Using strong law of large numbers to prove transience

law-of-large-numbersmarkov chainspoisson processprobabilityprobability theory

I'm trying to work my way through a problem which defines $N_t$ as a Poisson process of rate $\lambda$ and $
X_n = N_n − n,\quad\text{for }\; n = 0, 1, 2, \ldots
$

I've explained why $X_n$ is a Markov chain and I've found the transition probabilities to be

$$
P(X_{n+1} = k+i \mid X_n = k) = e^{-\lambda}\frac{\lambda^{i+1}}{(i+1)!}
$$

for $i \geq0$,
$$
P(X_{n+1} = k-i \mid X_n = k) = e^{-\lambda}
$$

for $i = 1$, and $0$ otherwise.

Now I'm supposed to use the strong law of large numbers to show that the train is transient if $\lambda \neq 1$. The strong law relies on each random variable in the sum being i.i.d, and I really have no idea how to approach this.

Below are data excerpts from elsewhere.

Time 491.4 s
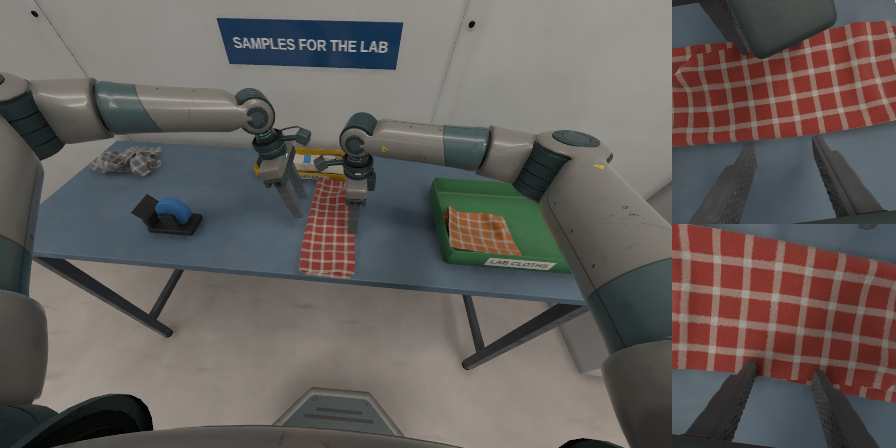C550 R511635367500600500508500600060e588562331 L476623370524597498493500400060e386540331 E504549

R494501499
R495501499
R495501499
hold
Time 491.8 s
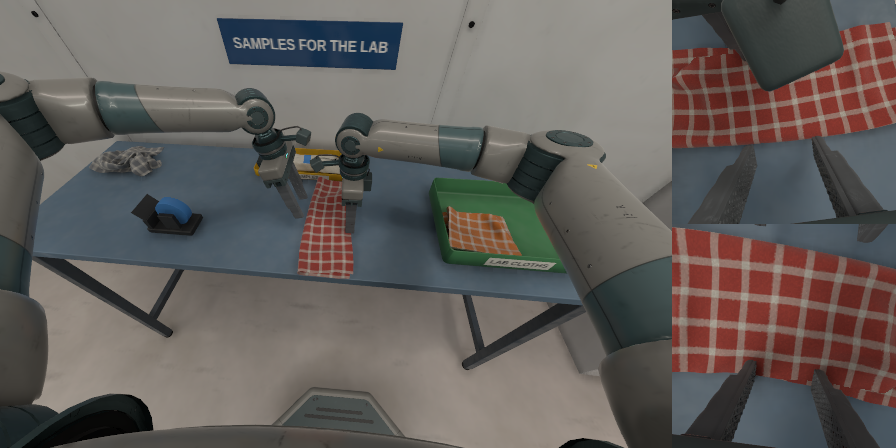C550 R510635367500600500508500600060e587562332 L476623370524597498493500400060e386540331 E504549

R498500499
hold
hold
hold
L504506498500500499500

Any help you could offer would be much appreciated.

Best Answer

Hint:

  1. Clearly, $$X_n = N_n-n = \sum_{j=1}^n \underbrace{(N_j-N_{j-1}-1)}_{=:\xi_j}$$ Since the Poisson process $(N_t)_{t \geq 0}$ has independent and stationary increments, the random variables $\xi_j$, $j \geq 1$, are independent and identically distributed. Show that $$\mathbb{E}(\xi_1) = \lambda-1.$$
  2. By step 1 and the strong law of large numbers, we get $$\lim_{n \to \infty} \frac{X_n}{n} = \mathbb{E}(\xi_1)=\lambda-1 \quad \text{a.s.}$$
  3. Deduce that $\lim_{n \to \infty} X_n = \infty$ if $\lambda>1$, and $\lim_{n \to \infty} X_n = -\infty$ almost surely if $\lambda<1$.